Long-term clinical efficacy of maintenance electroconvulsive therapy in patients with treatment-resistant schizophrenia on clozapine.

机构信息

Department of Psychiatry and Electroconvulsive Therapy Center, Dongguk University International Hospital, Goyang, South Korea; Institute of Clinical Psychopharmacology, Dongguk University College of Medicine, Goyang, South Korea.

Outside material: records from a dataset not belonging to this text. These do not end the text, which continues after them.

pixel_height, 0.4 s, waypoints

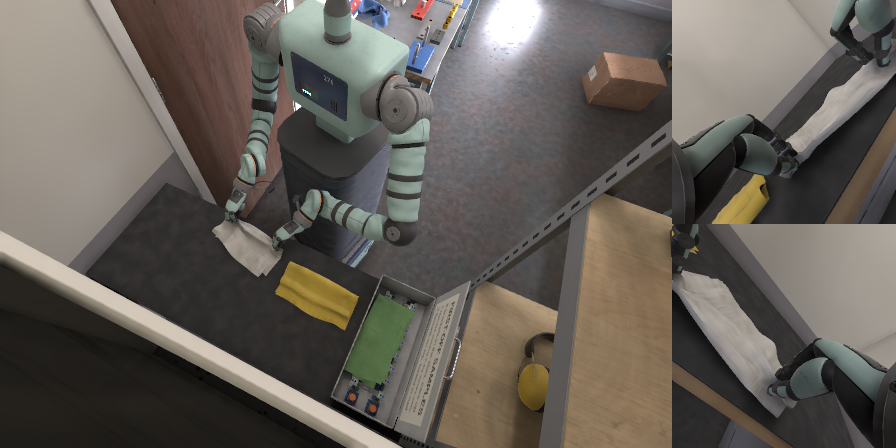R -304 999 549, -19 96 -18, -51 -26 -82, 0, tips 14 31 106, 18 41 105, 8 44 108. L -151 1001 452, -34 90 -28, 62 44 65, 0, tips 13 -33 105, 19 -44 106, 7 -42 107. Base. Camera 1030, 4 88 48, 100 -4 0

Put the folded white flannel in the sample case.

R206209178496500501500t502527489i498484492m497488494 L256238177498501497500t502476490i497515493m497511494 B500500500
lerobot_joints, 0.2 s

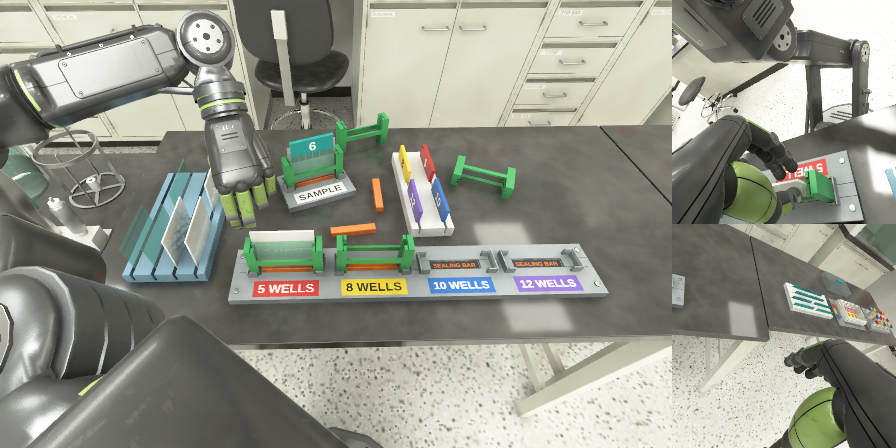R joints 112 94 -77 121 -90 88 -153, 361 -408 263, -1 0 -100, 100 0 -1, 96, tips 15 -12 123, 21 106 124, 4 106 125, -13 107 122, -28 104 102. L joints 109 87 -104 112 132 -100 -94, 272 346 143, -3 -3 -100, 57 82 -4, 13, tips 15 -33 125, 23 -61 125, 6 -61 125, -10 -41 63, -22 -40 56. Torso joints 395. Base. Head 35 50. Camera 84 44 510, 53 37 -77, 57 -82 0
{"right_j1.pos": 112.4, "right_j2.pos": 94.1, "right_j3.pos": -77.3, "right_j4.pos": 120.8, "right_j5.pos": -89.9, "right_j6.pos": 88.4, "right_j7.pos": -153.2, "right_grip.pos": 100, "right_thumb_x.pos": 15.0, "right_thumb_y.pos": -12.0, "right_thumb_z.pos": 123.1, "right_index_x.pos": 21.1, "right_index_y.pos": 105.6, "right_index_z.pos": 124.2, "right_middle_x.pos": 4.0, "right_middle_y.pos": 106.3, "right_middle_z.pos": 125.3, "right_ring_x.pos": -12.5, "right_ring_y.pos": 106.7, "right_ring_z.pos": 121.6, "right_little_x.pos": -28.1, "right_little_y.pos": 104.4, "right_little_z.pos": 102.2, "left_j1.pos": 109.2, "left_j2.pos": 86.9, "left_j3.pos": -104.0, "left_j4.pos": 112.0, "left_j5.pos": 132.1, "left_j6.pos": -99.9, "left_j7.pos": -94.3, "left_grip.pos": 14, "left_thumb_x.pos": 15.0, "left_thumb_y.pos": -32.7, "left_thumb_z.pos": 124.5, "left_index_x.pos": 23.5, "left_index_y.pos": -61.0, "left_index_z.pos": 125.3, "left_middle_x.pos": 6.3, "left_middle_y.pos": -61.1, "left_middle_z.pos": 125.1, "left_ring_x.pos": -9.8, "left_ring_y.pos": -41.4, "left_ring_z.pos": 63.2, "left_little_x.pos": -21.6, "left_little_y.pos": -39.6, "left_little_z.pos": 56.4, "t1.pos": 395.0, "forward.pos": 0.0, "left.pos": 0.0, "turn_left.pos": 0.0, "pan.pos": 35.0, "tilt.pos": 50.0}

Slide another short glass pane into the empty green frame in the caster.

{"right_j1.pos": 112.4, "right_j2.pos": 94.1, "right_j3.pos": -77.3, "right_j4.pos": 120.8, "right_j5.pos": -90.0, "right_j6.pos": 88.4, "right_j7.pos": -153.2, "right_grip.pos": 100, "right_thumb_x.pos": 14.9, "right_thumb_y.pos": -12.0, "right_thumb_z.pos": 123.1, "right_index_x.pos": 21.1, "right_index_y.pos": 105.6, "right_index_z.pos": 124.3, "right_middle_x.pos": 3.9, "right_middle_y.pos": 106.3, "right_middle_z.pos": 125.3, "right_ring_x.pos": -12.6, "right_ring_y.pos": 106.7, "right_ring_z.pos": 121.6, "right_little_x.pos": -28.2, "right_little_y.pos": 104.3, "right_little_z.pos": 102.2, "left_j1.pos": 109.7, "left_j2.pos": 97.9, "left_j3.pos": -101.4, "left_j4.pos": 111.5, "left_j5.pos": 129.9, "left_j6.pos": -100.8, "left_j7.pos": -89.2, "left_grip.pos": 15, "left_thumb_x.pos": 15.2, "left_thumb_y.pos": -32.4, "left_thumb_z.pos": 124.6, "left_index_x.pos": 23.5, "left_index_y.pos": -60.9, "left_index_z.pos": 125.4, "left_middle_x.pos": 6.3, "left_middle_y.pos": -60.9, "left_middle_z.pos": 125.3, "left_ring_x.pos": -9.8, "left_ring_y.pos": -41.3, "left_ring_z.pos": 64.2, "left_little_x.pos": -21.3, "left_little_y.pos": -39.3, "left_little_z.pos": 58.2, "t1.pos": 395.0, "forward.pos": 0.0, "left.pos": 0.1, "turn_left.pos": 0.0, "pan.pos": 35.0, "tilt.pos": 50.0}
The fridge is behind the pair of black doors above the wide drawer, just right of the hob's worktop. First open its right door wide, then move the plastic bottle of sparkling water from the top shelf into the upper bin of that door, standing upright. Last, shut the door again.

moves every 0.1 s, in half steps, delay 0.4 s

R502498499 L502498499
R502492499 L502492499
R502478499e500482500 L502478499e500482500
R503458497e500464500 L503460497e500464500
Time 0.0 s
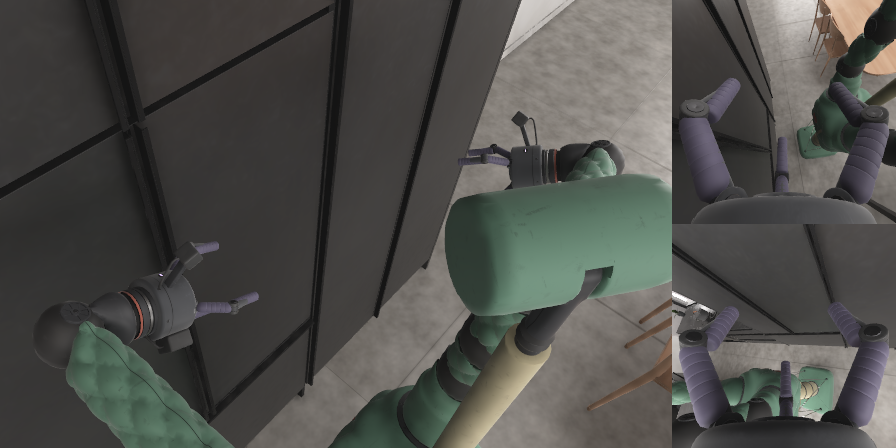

Department of Psychiatry, Eulji University Hospital, Daejeon, South Korea.

出版信息

Psychiatry Res. 2019 Mar;273:759-766. doi: 10.1016/j.psychres.2019.02.008. Epub 2019 Feb 5.

Abstract

Electroconvulsive therapy (ECT) has been suggested as a treatment for augmenting the response to clozapine in patients that do not respond well to clozapine alone and maintenance ECT (M-ECT) had also been recommended to sustain improvement. This retrospective study of up to 2 years of observation was conducted to explore whether M-ECT is beneficial for long-term maintenance of the symptom remission elicited by acute ECT. Positive and Negative Syndrome Scale (PANSS) were plotted for each patient and compared using a linear mixed-effect model. A total of thirty-eight patients were followed and classified into three groups: (1) clozapine alone (CZP, n = 15), (2) acute ECT only (A-ECT, n = 11), and (3) acute ECT with M-ECT (M-ECT, n = 12). The mean number and interval of ECT sessions during the maintenance period in the M-ECT group were 39.0 ± 26.7 and 15.6 ± 8.4 days, respectively. The slope of the M-ECT group eventually declined, but that of the A-ECT group gradually increased back to the pre-ECT level. No persistent or serious adverse effects were observed. In conclusion, A-ECT augmented the effect of clozapine, but M-ECT was required for sustaining symptom improvement.

摘要

电抽搐治疗(ECT)已被提议作为一种治疗方法,用于增强对氯氮平反应不佳的患者的反应,并且还建议维持性 ECT(M-ECT)以维持改善。这项长达 2 年的观察回顾性研究旨在探讨 M-ECT 是否有益于急性 ECT 引起的症状缓解的长期维持。为每位患者绘制阳性和阴性综合征量表(PANSS),并使用线性混合效应模型进行比较。共随访了 38 名患者,并分为三组:(1)氯氮平单独治疗(CZP,n=15);(2)仅急性 ECT(A-ECT,n=11);和(3)急性 ECT 加 M-ECT(M-ECT,n=12)。M-ECT 组在维持期的 ECT 疗程数和间隔分别为 39.0±26.7 和 15.6±8.4 天。M-ECT 组的斜率最终下降,但 A-ECT 组的斜率逐渐回升至 ECT 前水平。未观察到持续或严重的不良反应。总之,A-ECT 增强了氯氮平的疗效,但需要 M-ECT 来维持症状改善。